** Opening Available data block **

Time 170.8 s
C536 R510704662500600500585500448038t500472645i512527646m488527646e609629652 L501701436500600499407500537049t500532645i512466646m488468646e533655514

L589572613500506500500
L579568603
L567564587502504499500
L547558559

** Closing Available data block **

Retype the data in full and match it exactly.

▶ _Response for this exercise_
Time 170.8 s
C536 R510704662500600500585500448038t500472645i512527646m488527646e609629652 L501701436500600499407500537049t500532645i512466646m488468646e533655514

L589572613500506500500
L579568603
L567564587502504499500
L547558559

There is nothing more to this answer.